DELIGNY, Fernand. O aracniano e outros textos. Tradução Lara de Malimpesa. São Paulo: 1 edições, 2015. Resenha de: MATOS, Sônia Regina de Luz. Revista Entreideias, Salvador, v. 5, n. 2, p. 97-102, jul./dez. 2016.

Inicialmente antes de escrever a resenha do livro O aracniano e outros textos (2015) é preciso descrever algumas linhas biográficas do autor, o educador francês Fernand Deligny (1913-1996). Desde já, cabe destacar que este livro é o primeiro e único livro do autor traduzido em língua portuguesa, pois ele ainda é pouco estudado no Brasil no campo da educação. O pensamento deste pedagogo é inclassificável, ele cruza os campos da filosofia, da educação, da arte e da literatura.

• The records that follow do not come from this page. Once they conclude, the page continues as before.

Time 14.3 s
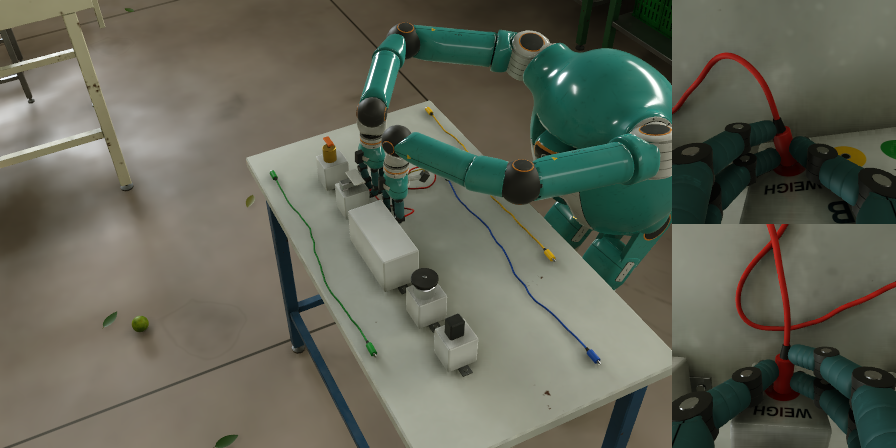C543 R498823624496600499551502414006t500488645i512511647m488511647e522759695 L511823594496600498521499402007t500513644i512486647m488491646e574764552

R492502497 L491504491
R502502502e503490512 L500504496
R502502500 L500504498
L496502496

Sua prática pedagógica contorna um processo de escritura que acontece continuamente durante as investigações e as experiências na área da educação junto aos autistas. Logo, a leitura deste livro nos convoca ao deslocamento de leitura, não tão somente em relação aos procedimentos de escrita que o pedagogo apresenta junto a arte literária, mas também, ao acesso a outra potência de agir em educação, ainda marginalizada dos espaços da pedagogia.

Então, conforme anunciado, aponto algumas linhas da biografia do professor Deligny, que desde 1927, trabalhou junto às crianças e aos adolescentes que eram classificados como inadaptados socialmente ou considerados “à parte da sociedade” (DELIGNY, 2015). Encontramos registros inéditos sobre sua experiência como educador no hôpital psychiatrique à Armentières. Esse trabalho aconteceu durante a Segunda Guerra Mundial e desdobrou-se em outras experiências pedagógicas. Uma delas foi junto a clínica La Borde com o grupo de estudos do psiquiatra Félix Guattari. A partir de 1967, ele se instala na região de Cèvennes, construindo coletivamente uma rede de espaços de acolhimento e de investigação, que ele denominou de “rede aracniano” (DELIGNY, 2015).

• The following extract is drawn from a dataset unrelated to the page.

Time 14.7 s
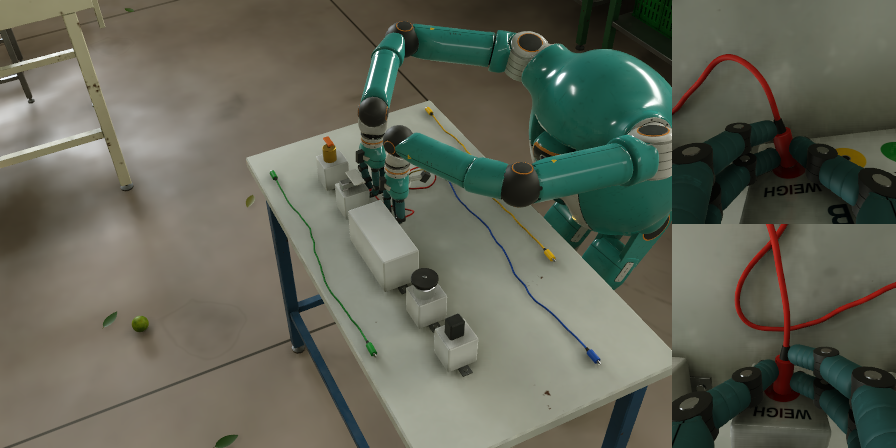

As atividades educativas desta rede são influenciadas pela experiência de ensaísta, de poeta, de escritor e de cineasta. Deligny escreve e publica, constantemente, seus pensamentos pedagógico e investe nos conceitos das áreas de etologia e de antropologia.

Sendo assim, elabora um procedimento cartográfico a partir de traços, de linhas e de mapas que constituem os percursos dos movimentos do cotidiano dos autistas. A investigação cartográfica sobre a “experiência autística” (DELIGNY, 2015) deste educador é reconhecida como uma prática pedagógica inédita. Prática citada nos livros e entrevistas do filósofo Gilles Deleuze (1925-1995) e do psicanalista Félix Guattari (1930-1992). Nesse sentido, cabe destacar que estes dois pensadores franceses, expressam a ideia de que Deligny assumiu profissionalmente uma vertente de atuação educativa próxima da psicanálise institucional, que percebem o autismo como uma produção singular de existência.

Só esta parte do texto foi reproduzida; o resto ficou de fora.